From the front of my house, I look out across to the Brindabella ranges—a formation bearing a name which is said to derive from an Aboriginal word meaning two kangaroo rats. However, another account claims that brindy brindy was a local term meaning water running over rocks, to which “bella” was presumably added by the Europeans as in “bella vista”. The British who invaded and colonised the area did such a comprehensive job of removing the indigenous locals from the area, that knowledge of the precise origin of the name has been lost.

The local nation, the Ngunnawal, shared the region we know as Canberra with a number of neighbouring nations, gathering during late spring for the arrival of the bogong moths. It was a time of feasting and ceremonies for those who joined with the Ngunnawal people.

The Ngambri came from the Limestone Plains (the area on which central Canberra sits today), although they are seen by some as a clan within Ngunnawal. The Namadgi people was a group inhabiting the high country to the west of modern-day Canberra (the area is gazetted as the Namadgi National Park). The Ngarigo people inhabited areas in the north and to the east of Canberra. There are also suggestions that some from the Wiradjuri people from the Central West participated in these regional gatherings.
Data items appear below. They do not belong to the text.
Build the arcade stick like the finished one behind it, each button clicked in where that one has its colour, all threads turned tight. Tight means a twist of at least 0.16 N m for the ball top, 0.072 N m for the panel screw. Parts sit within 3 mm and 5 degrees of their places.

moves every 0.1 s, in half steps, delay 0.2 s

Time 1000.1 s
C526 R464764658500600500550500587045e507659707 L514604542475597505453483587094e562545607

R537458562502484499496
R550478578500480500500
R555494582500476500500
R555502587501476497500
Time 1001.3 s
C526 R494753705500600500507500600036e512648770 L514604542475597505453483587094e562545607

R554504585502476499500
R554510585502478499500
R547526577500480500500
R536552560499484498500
These nations gathered at the place that today we call Canberra. The region is generally understood to have been a meeting place for different Aboriginal clans, suggesting that there was a reliable food and water supply. The name is believed to have been derived from a local Indigenous word Kamberri, which identifies the location as a meeting place of these many nations, for a gathering focussed around the bogong moth. See https://johntsquires.com/2019/01/30/learning-of-the-land-3-tuggeranong-queanbeyan-and-other-canberra-place-names/

So names are important. Names reveal much about those who bequeath the name. And names that have existed for millennia—indigenous names, the spirit names for the places—need to be honoured and remembers—and used! May that be one of the ways that we work towards reconciliation, this week, and long into the future.

See also https://johntsquires.com/2020/05/26/saying-sorry-seeking-justice-walking-together-working-for-reconciliation/

https://johntsquires.com/2020/11/08/always-was-always-will-be-naidoc2020/

https://www.smh.com.au/culture/books/welcome-back-the-recovery-of-australia-s-indigenous-languages-20201120-p56gfp.html

Author: John T Squires

My name is John Squires. I live in the Hunter Valley in rural New South Wales, on land which has been cared for since time immemorial by the Gringai people (one of the First Nations of the island continent now known as Australia). I have been an active participant in the Uniting Church in Australia (UCA) since it was formed in 1977, and was ordained as a Minister of the Word in this church in 1980. I have had the privilege to serve in rural, regional, and urban congregations and as a Presbytery Resource Minister and Intentional Interim Minister. For two decades I taught Biblical Studies at United Theological College at North Parramatta in Sydney, and more recently I was Director of Education and Formation and Principal of the Perth Theological Hall. I've studied the scriptures in depth; I hold a number of degrees, including a PhD in early Christian literature. I am committed to providing the best opportunities for education within the church, so that people can hold to “an informed faith”, which is how the UCA Basis of Union describes it. This blog is one contribution to that ongoing task.

One thought on “What’s in a name? Reconciliation ruminations”

  1. Minor correction. The Ngunnawal lived north of Canberra on the Yass River and the Ngarigo lived south in the Monaro and Snowy Mountains, but multiple studies, reviews and court cases have concluded there’s insufficient evidence to say who lived in Canberra. If you’re in Tuggeranong, you’re probably on Namadgi land, but no-one survived European diseases and Aboriginal missions for us to be sure.